2-Year Therapy With Teriparatide vs 1-yr Therapy Followed by 1-Year of Raloxifene or Calcium/Vit D in Severe Postmenopausal Osteoporosis

Status:
Completed
Trial end date:
2005-11-01
Target enrollment:
0
Participant gender:
Female
Summary
The primary purpose of the study is to compare 3 different osteoporosis therapies following one year of teriparatide.In the first year,all eligible patients received open-label teriparatide 20 micrograms/day.After 1 year, patients are randomly assigned to one of 3 possible follow-up treatment regimens for the second 12 months: continuation of teriparatide, switch to raloxifene, or no pharmacological treatment(other than the calcium and vitamin D supplements that everyone receives). Patients are stratified into 3 subsets: (a) patients who have never received any anti-osteoporosis treatment before; (b) patients who received prior antiresorptive treatment successfully; (c) patients who failed to respond adequately to prior antiresorptive drugs (such as bisphosphonates or raloxifene) in the past.
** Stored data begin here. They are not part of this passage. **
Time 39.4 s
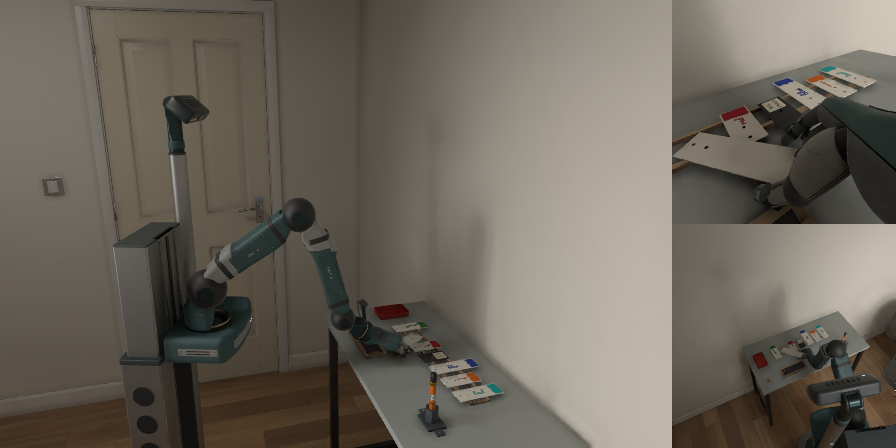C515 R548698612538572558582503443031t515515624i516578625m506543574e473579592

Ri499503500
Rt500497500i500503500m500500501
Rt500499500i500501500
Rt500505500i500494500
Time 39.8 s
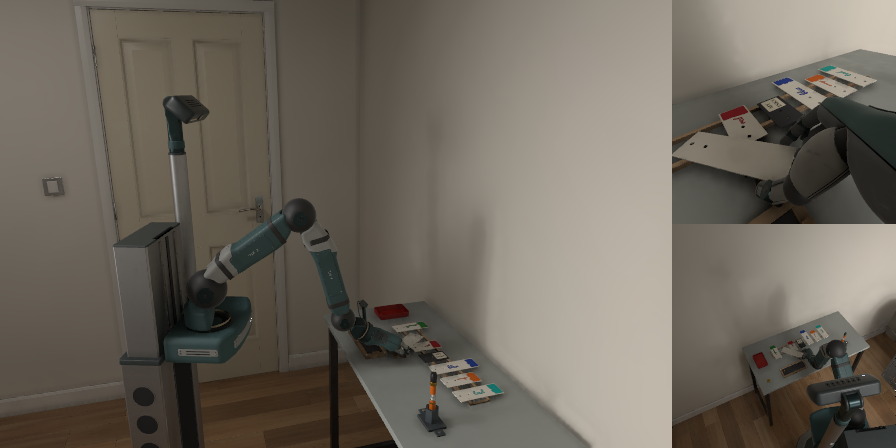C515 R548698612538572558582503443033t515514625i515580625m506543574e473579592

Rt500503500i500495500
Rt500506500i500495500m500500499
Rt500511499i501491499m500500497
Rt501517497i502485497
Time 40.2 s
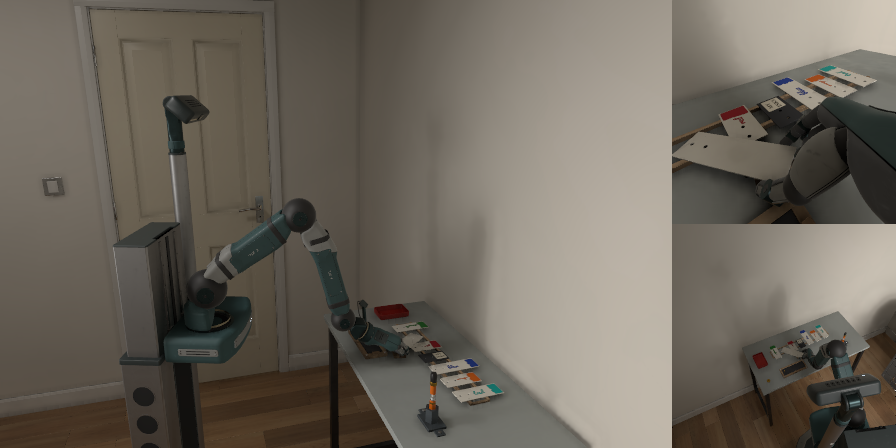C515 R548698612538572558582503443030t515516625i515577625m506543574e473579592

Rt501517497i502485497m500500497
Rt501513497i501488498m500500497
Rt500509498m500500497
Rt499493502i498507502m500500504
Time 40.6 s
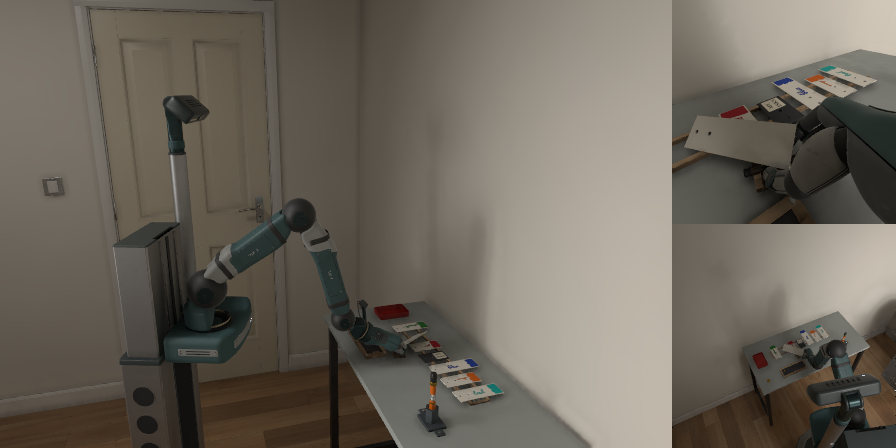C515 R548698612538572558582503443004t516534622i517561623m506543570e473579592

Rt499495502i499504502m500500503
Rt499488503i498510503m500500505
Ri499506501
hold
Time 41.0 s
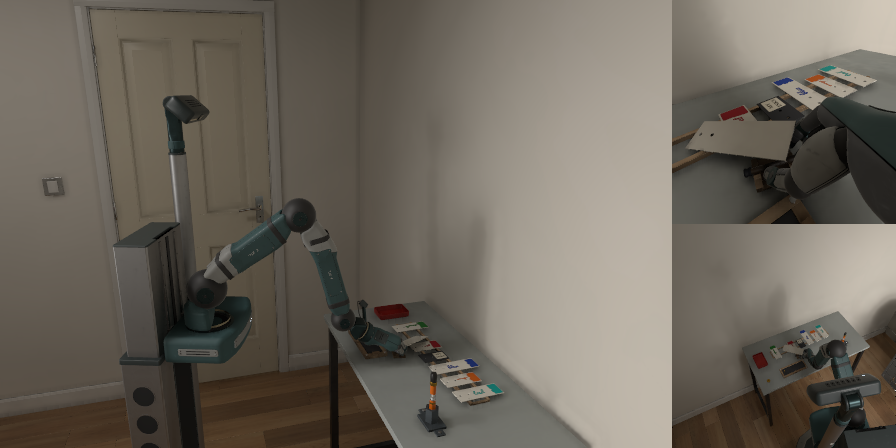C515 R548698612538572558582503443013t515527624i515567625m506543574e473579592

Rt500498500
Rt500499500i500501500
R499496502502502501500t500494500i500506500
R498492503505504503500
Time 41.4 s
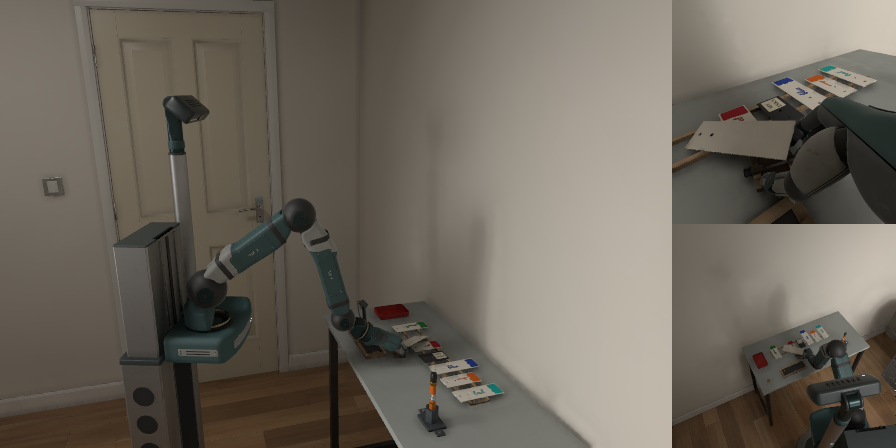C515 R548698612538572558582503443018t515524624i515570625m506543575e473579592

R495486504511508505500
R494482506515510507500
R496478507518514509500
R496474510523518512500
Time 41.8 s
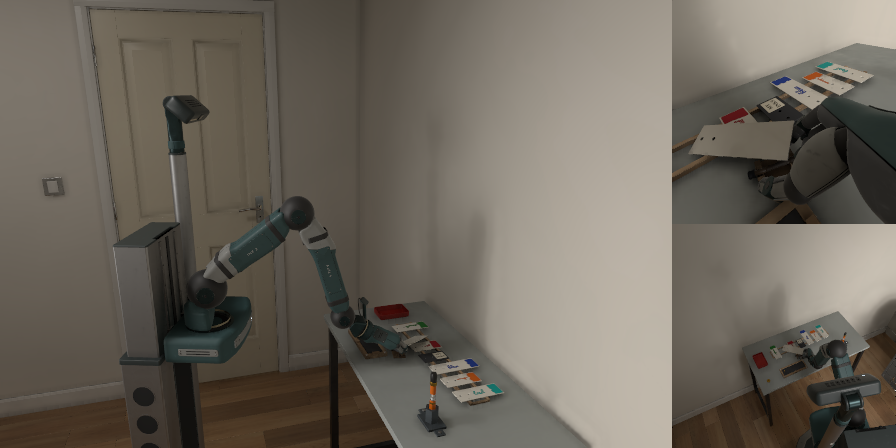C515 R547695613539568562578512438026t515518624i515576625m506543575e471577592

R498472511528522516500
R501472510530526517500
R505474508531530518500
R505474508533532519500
These latter patients are not randomized at month 12 but will continue treatment with teriparatide 20 micrograms/day throughout the second year.
Phase:
Phase 4
Accepts Healthy Volunteers?
No
Details
Lead Sponsor:
Eli Lilly and Company
Treatments:
Raloxifene Hydrochloride
Teriparatide
Criteria
Inclusion Criteria:

- Ambulatory women greater or equal to 55 years, at least 2 years postmenopausal.
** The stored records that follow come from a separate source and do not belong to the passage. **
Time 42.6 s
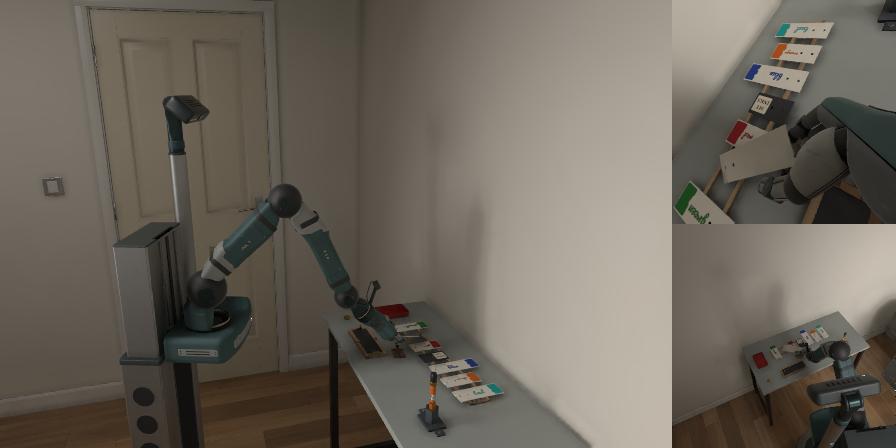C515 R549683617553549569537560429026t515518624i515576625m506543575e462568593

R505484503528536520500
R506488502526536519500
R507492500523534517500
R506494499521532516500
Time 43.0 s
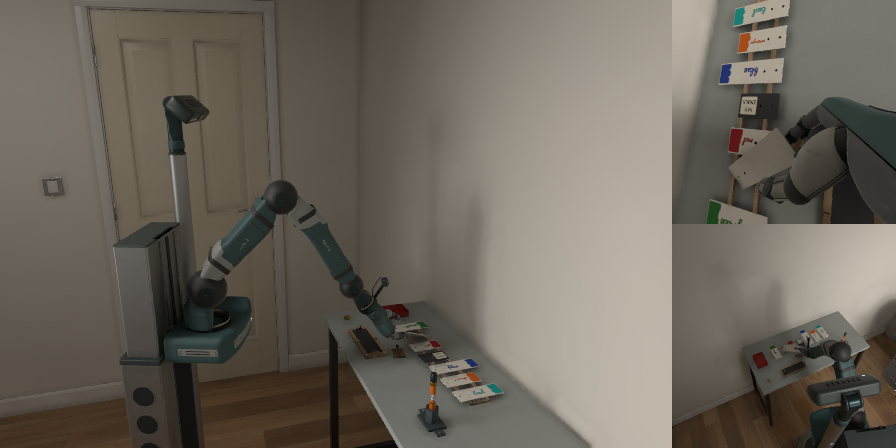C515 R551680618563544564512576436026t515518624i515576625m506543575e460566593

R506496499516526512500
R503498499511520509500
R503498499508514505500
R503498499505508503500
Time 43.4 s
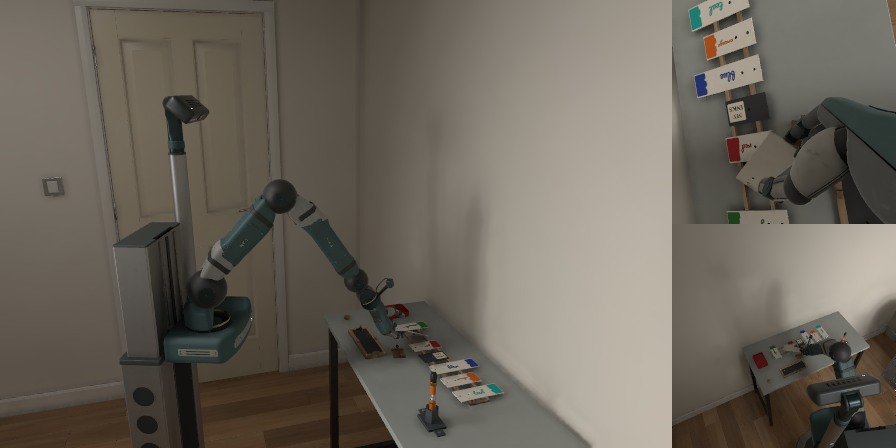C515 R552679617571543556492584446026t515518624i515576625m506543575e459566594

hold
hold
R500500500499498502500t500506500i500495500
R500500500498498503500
- Lumbar spine or total hip or femoral neck bone mineral density measurement must be at
least 2.5 standard deviations (SD) below the average bone mass for young women
(T-score -2.5 or less).

- Presence of at least one known and documented preexisting clinical fragility fracture,
in the past 3 years.

Patients may be included in substudy 2 if they meet any one of the following additional
criteria - Patients who have sustained at least one new fragility fracture (vertebral or
nonvertebral), despite prescription of antiresorptive therapy* during the 12 months prior
to the last new fracture or patients who, after a minimum of two years after initiating
antiresorptive therapy*, either have a lumbar spine, femoral neck, or total hip BMD of at
least - 3SD below the average bone mass for young women (T-score -3 or less), or who show a
decrease of at least 3.5% in BMD at any one of these sites.
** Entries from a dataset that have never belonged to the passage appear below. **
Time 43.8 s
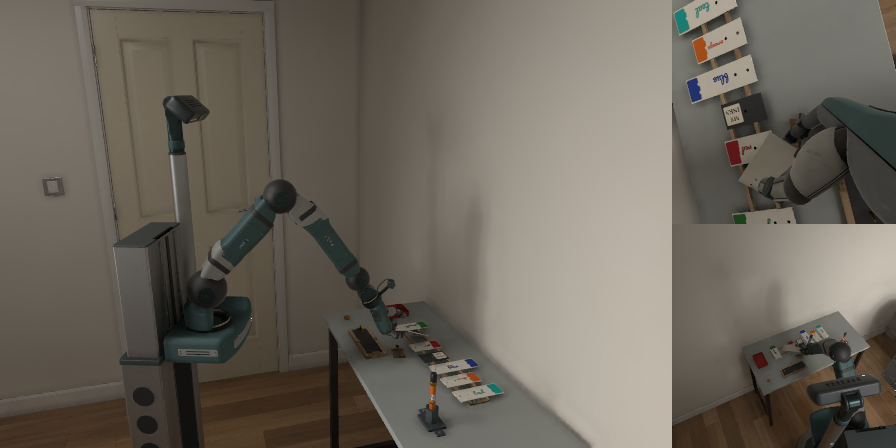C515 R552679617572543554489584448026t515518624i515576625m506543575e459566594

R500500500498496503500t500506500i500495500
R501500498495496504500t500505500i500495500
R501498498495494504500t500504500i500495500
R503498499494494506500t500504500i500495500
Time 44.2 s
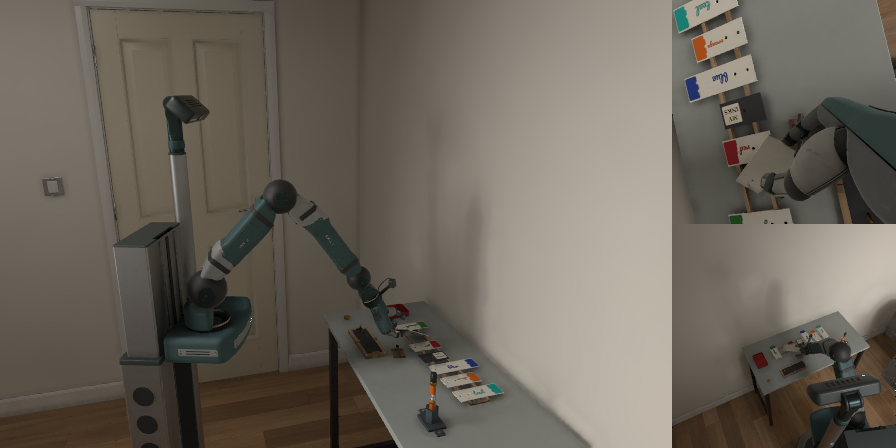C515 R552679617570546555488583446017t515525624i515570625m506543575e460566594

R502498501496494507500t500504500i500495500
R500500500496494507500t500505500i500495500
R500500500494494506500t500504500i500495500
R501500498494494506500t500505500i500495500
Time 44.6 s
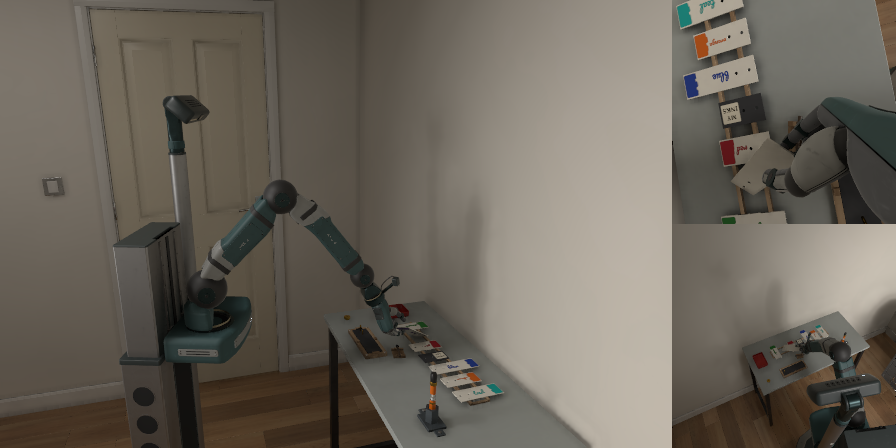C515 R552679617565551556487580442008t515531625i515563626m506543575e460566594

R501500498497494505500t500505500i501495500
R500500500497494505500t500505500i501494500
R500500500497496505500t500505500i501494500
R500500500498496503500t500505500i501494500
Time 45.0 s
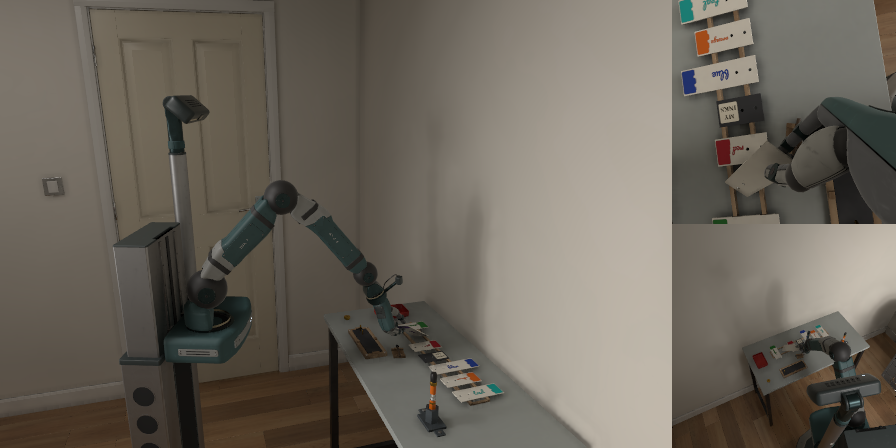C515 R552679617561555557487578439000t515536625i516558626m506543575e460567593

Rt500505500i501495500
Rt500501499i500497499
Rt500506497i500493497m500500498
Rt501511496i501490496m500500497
*Antiresorptive therapy includes all bisphosphonates, raloxifene, ERT/HRT, calcitonin, and
vitamin D metabolites.

Exclusion Criteria:

For substudy 1 patients only:

- current or history of vaginal bleeding or spotting of unknown cause in the 1 year
prior to study start

- currently suspected or history of venous thrombotic events (VTE), including lower
extremity thrombosis, and other major venous thromboses, or high risk of developing
VTE as assessment by the investigator.

Treatment with

- Vitamin D >50,000 IU/week or with any dose of calcitriol or vitamin D analogs or
agonists in the 6 months prior to visit 2

- Fluorides in the 12 months prior to visit 2.

- Systemic corticosteroids (other than for replacement therapy) in the 1 month prior to
visit 2.(Ophthalmic, otic topical, orally inhaled, nasally inhaled, or intra-articular
corticosteroid therapy may be used without these restrictions.)